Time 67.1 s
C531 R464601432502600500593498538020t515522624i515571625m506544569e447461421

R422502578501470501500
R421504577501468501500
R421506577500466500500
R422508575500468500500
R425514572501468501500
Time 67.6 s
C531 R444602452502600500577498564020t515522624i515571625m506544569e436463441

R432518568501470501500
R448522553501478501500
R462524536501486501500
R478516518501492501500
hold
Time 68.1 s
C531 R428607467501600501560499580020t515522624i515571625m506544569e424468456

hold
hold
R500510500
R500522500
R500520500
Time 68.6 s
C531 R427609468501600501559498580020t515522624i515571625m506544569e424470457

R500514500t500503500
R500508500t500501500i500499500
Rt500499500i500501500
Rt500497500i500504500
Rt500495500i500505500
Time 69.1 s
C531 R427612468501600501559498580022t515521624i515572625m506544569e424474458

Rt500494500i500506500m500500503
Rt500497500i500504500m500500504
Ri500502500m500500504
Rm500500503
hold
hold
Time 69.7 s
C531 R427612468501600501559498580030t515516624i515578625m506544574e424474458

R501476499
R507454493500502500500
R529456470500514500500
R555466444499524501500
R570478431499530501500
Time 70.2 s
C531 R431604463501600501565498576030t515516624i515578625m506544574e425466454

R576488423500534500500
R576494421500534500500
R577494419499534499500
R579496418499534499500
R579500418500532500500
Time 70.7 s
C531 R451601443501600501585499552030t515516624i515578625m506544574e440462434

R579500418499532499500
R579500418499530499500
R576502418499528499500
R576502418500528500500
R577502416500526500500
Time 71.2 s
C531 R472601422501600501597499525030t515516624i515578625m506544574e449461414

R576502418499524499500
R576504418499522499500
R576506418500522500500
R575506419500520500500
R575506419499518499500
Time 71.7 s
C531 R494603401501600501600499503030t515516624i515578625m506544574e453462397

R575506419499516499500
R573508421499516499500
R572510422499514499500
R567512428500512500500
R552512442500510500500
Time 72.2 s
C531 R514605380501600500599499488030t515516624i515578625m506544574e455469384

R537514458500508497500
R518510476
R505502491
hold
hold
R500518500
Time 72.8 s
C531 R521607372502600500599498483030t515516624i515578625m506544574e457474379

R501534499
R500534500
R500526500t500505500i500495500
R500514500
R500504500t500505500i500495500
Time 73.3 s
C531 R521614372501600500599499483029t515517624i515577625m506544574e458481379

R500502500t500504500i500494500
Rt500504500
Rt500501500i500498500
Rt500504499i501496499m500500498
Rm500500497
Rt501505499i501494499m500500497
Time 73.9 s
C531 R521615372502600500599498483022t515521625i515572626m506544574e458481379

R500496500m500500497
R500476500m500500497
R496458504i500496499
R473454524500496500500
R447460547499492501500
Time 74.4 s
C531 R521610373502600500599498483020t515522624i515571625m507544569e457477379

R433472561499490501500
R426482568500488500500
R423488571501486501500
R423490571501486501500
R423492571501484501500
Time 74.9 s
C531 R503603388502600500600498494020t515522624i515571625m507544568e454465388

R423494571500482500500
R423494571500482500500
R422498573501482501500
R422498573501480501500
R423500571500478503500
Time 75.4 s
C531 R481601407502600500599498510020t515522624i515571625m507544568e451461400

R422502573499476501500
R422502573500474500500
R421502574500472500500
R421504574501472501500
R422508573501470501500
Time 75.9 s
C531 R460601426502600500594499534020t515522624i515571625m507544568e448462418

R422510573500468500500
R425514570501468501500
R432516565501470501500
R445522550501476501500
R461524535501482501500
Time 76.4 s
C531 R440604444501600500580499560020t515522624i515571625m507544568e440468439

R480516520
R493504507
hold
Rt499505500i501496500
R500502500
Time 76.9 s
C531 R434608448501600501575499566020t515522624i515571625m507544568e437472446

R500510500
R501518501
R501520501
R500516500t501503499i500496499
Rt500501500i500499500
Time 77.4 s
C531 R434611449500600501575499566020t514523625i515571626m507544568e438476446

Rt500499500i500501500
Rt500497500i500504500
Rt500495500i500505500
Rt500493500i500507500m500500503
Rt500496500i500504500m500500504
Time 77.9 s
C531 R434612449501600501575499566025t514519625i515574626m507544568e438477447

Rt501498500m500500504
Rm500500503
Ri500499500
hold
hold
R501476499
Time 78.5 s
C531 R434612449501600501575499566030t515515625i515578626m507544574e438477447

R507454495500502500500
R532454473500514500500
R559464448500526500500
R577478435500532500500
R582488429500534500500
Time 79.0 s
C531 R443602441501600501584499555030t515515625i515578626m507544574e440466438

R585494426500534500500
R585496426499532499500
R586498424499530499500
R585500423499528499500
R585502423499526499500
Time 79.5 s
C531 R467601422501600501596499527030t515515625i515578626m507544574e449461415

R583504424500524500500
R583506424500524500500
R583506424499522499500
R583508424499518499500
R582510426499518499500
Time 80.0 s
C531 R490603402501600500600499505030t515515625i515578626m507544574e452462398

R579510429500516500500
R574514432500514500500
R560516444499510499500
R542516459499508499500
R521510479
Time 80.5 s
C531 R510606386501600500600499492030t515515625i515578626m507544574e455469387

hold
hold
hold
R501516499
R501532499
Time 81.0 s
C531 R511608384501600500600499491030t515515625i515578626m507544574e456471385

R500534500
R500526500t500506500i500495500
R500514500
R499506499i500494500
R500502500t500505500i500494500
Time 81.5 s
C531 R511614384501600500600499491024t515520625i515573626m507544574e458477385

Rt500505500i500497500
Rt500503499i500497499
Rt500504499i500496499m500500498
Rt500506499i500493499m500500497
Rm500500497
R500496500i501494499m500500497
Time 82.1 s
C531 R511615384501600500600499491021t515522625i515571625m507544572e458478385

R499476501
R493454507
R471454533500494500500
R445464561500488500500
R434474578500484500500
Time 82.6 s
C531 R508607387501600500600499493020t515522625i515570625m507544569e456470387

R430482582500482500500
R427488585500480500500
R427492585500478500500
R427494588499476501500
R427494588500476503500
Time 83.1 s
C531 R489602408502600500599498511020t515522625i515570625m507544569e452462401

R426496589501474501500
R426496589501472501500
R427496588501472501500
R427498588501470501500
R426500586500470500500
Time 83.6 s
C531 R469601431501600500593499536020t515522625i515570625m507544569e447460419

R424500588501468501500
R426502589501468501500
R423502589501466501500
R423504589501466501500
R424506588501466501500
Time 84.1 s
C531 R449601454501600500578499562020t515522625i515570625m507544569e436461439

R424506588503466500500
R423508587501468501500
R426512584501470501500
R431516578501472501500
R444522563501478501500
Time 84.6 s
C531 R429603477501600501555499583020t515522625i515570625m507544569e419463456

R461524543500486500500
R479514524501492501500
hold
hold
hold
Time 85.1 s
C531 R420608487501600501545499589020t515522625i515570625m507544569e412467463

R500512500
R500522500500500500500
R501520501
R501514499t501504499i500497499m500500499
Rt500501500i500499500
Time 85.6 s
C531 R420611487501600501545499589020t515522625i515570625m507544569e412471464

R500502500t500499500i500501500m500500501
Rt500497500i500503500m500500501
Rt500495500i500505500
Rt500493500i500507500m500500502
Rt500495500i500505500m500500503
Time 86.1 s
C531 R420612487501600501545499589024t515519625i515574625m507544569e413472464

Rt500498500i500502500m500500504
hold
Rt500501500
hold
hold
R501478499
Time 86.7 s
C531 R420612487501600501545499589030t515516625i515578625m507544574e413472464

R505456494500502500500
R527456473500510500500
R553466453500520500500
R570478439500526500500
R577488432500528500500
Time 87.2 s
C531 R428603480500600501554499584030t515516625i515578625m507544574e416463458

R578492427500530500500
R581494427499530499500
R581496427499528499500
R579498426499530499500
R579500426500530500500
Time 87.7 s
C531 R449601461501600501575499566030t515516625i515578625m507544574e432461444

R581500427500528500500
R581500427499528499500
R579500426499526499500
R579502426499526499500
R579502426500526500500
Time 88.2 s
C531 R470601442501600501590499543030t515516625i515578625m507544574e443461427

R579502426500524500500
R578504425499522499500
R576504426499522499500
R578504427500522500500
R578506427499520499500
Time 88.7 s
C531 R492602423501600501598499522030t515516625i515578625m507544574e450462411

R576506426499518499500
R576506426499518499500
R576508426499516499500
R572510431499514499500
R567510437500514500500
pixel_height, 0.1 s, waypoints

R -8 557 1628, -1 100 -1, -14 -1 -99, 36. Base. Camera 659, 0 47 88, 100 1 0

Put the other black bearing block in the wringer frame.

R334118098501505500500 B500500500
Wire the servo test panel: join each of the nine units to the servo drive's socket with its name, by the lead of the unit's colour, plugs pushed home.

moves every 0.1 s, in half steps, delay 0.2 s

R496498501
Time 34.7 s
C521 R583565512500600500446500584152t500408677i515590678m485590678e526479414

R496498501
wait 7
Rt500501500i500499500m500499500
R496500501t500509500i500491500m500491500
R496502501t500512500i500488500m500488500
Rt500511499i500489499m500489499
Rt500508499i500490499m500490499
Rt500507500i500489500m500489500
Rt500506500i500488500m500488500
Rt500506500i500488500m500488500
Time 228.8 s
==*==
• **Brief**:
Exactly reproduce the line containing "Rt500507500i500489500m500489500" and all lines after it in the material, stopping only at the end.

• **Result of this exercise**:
Rt500507500i500489500m500489500
Rt500506500i500488500m500488500
Rt500506500i500488500m500488500
Time 228.8 s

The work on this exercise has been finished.